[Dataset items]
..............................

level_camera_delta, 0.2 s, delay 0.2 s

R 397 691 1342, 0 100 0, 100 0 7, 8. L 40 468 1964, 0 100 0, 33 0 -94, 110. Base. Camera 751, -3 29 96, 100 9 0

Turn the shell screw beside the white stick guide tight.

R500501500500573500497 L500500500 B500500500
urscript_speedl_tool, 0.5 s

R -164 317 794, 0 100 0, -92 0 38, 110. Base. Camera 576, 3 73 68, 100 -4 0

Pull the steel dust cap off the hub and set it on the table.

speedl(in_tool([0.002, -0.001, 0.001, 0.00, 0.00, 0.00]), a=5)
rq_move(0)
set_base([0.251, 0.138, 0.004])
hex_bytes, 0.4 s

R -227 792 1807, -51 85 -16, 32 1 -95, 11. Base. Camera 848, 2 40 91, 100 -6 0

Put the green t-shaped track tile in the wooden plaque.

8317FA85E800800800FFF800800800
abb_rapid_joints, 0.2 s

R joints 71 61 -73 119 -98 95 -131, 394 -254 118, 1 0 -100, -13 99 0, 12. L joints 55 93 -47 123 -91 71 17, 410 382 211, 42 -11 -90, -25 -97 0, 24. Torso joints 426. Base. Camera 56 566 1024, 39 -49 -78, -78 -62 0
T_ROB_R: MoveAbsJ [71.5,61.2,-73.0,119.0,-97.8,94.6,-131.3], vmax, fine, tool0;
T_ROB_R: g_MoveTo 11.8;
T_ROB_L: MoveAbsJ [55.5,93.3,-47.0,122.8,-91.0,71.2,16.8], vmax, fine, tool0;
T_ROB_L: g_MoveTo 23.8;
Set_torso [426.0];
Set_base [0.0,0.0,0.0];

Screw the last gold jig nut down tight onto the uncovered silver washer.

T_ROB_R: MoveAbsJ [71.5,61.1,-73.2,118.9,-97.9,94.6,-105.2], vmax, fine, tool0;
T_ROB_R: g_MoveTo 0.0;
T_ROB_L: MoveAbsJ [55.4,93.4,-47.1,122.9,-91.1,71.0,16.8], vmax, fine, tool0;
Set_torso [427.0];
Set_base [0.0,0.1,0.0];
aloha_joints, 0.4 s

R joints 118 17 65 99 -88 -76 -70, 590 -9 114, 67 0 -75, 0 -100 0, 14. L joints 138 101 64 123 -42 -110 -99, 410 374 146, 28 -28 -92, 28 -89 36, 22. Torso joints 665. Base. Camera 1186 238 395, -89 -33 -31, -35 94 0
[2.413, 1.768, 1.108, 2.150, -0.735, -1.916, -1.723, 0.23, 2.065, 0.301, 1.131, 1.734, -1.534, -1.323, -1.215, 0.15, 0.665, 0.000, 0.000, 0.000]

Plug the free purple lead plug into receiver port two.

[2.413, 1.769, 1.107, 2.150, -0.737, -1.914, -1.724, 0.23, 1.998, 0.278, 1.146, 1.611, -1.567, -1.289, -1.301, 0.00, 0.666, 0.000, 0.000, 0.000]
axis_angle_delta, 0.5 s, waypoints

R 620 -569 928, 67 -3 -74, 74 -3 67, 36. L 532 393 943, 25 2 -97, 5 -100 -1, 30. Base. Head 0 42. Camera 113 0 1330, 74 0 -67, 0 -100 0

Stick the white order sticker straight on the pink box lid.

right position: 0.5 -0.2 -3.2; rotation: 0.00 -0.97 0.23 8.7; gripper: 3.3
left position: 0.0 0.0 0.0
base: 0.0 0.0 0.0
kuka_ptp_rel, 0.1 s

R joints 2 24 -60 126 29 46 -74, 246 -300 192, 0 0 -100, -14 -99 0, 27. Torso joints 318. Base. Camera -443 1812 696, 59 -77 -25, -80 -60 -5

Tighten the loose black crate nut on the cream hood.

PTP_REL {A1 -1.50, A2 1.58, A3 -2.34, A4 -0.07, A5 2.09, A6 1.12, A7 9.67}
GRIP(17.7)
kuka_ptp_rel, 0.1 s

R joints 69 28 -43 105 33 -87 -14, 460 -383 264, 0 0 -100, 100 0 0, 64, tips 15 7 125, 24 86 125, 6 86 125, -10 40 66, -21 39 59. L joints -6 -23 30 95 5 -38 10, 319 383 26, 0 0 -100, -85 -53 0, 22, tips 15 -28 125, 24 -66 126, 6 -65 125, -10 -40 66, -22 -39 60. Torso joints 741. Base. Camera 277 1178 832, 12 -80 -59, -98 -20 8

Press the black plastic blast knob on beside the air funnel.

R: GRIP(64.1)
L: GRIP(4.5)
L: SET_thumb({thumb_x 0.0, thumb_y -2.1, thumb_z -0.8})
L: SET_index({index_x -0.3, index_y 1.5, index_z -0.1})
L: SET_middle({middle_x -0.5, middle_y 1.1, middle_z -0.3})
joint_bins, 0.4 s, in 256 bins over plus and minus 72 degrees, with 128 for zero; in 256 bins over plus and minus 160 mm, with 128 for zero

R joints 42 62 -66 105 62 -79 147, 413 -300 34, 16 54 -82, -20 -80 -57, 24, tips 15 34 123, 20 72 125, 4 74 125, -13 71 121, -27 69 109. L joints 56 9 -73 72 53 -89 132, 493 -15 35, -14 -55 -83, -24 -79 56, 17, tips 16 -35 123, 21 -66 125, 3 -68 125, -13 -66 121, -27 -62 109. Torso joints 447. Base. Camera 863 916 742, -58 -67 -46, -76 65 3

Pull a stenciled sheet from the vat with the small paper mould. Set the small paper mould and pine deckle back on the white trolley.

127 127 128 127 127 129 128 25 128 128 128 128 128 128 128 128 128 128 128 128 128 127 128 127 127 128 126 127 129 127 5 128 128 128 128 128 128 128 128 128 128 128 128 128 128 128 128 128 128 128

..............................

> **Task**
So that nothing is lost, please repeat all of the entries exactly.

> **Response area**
level_camera_delta, 0.2 s, delay 0.2 s

R 397 691 1342, 0 100 0, 100 0 7, 8. L 40 468 1964, 0 100 0, 33 0 -94, 110. Base. Camera 751, -3 29 96, 100 9 0

Turn the shell screw beside the white stick guide tight.

R500501500500573500497 L500500500 B500500500
urscript_speedl_tool, 0.5 s

R -164 317 794, 0 100 0, -92 0 38, 110. Base. Camera 576, 3 73 68, 100 -4 0

Pull the steel dust cap off the hub and set it on the table.

speedl(in_tool([0.002, -0.001, 0.001, 0.00, 0.00, 0.00]), a=5)
rq_move(0)
set_base([0.251, 0.138, 0.004])
hex_bytes, 0.4 s

R -227 792 1807, -51 85 -16, 32 1 -95, 11. Base. Camera 848, 2 40 91, 100 -6 0

Put the green t-shaped track tile in the wooden plaque.

8317FA85E800800800FFF800800800
abb_rapid_joints, 0.2 s

R joints 71 61 -73 119 -98 95 -131, 394 -254 118, 1 0 -100, -13 99 0, 12. L joints 55 93 -47 123 -91 71 17, 410 382 211, 42 -11 -90, -25 -97 0, 24. Torso joints 426. Base. Camera 56 566 1024, 39 -49 -78, -78 -62 0
T_ROB_R: MoveAbsJ [71.5,61.2,-73.0,119.0,-97.8,94.6,-131.3], vmax, fine, tool0;
T_ROB_R: g_MoveTo 11.8;
T_ROB_L: MoveAbsJ [55.5,93.3,-47.0,122.8,-91.0,71.2,16.8], vmax, fine, tool0;
T_ROB_L: g_MoveTo 23.8;
Set_torso [426.0];
Set_base [0.0,0.0,0.0];

Screw the last gold jig nut down tight onto the uncovered silver washer.

T_ROB_R: MoveAbsJ [71.5,61.1,-73.2,118.9,-97.9,94.6,-105.2], vmax, fine, tool0;
T_ROB_R: g_MoveTo 0.0;
T_ROB_L: MoveAbsJ [55.4,93.4,-47.1,122.9,-91.1,71.0,16.8], vmax, fine, tool0;
Set_torso [427.0];
Set_base [0.0,0.1,0.0];
aloha_joints, 0.4 s

R joints 118 17 65 99 -88 -76 -70, 590 -9 114, 67 0 -75, 0 -100 0, 14. L joints 138 101 64 123 -42 -110 -99, 410 374 146, 28 -28 -92, 28 -89 36, 22. Torso joints 665. Base. Camera 1186 238 395, -89 -33 -31, -35 94 0
[2.413, 1.768, 1.108, 2.150, -0.735, -1.916, -1.723, 0.23, 2.065, 0.301, 1.131, 1.734, -1.534, -1.323, -1.215, 0.15, 0.665, 0.000, 0.000, 0.000]

Plug the free purple lead plug into receiver port two.

[2.413, 1.769, 1.107, 2.150, -0.737, -1.914, -1.724, 0.23, 1.998, 0.278, 1.146, 1.611, -1.567, -1.289, -1.301, 0.00, 0.666, 0.000, 0.000, 0.000]
axis_angle_delta, 0.5 s, waypoints

R 620 -569 928, 67 -3 -74, 74 -3 67, 36. L 532 393 943, 25 2 -97, 5 -100 -1, 30. Base. Head 0 42. Camera 113 0 1330, 74 0 -67, 0 -100 0

Stick the white order sticker straight on the pink box lid.

right position: 0.5 -0.2 -3.2; rotation: 0.00 -0.97 0.23 8.7; gripper: 3.3
left position: 0.0 0.0 0.0
base: 0.0 0.0 0.0
kuka_ptp_rel, 0.1 s

R joints 2 24 -60 126 29 46 -74, 246 -300 192, 0 0 -100, -14 -99 0, 27. Torso joints 318. Base. Camera -443 1812 696, 59 -77 -25, -80 -60 -5

Tighten the loose black crate nut on the cream hood.

PTP_REL {A1 -1.50, A2 1.58, A3 -2.34, A4 -0.07, A5 2.09, A6 1.12, A7 9.67}
GRIP(17.7)
kuka_ptp_rel, 0.1 s

R joints 69 28 -43 105 33 -87 -14, 460 -383 264, 0 0 -100, 100 0 0, 64, tips 15 7 125, 24 86 125, 6 86 125, -10 40 66, -21 39 59. L joints -6 -23 30 95 5 -38 10, 319 383 26, 0 0 -100, -85 -53 0, 22, tips 15 -28 125, 24 -66 126, 6 -65 125, -10 -40 66, -22 -39 60. Torso joints 741. Base. Camera 277 1178 832, 12 -80 -59, -98 -20 8

Press the black plastic blast knob on beside the air funnel.

R: GRIP(64.1)
L: GRIP(4.5)
L: SET_thumb({thumb_x 0.0, thumb_y -2.1, thumb_z -0.8})
L: SET_index({index_x -0.3, index_y 1.5, index_z -0.1})
L: SET_middle({middle_x -0.5, middle_y 1.1, middle_z -0.3})
joint_bins, 0.4 s, in 256 bins over plus and minus 72 degrees, with 128 for zero; in 256 bins over plus and minus 160 mm, with 128 for zero

R joints 42 62 -66 105 62 -79 147, 413 -300 34, 16 54 -82, -20 -80 -57, 24, tips 15 34 123, 20 72 125, 4 74 125, -13 71 121, -27 69 109. L joints 56 9 -73 72 53 -89 132, 493 -15 35, -14 -55 -83, -24 -79 56, 17, tips 16 -35 123, 21 -66 125, 3 -68 125, -13 -66 121, -27 -62 109. Torso joints 447. Base. Camera 863 916 742, -58 -67 -46, -76 65 3

Pull a stenciled sheet from the vat with the small paper mould. Set the small paper mould and pine deckle back on the white trolley.

127 127 128 127 127 129 128 25 128 128 128 128 128 128 128 128 128 128 128 128 128 127 128 127 127 128 126 127 129 127 5 128 128 128 128 128 128 128 128 128 128 128 128 128 128 128 128 128 128 128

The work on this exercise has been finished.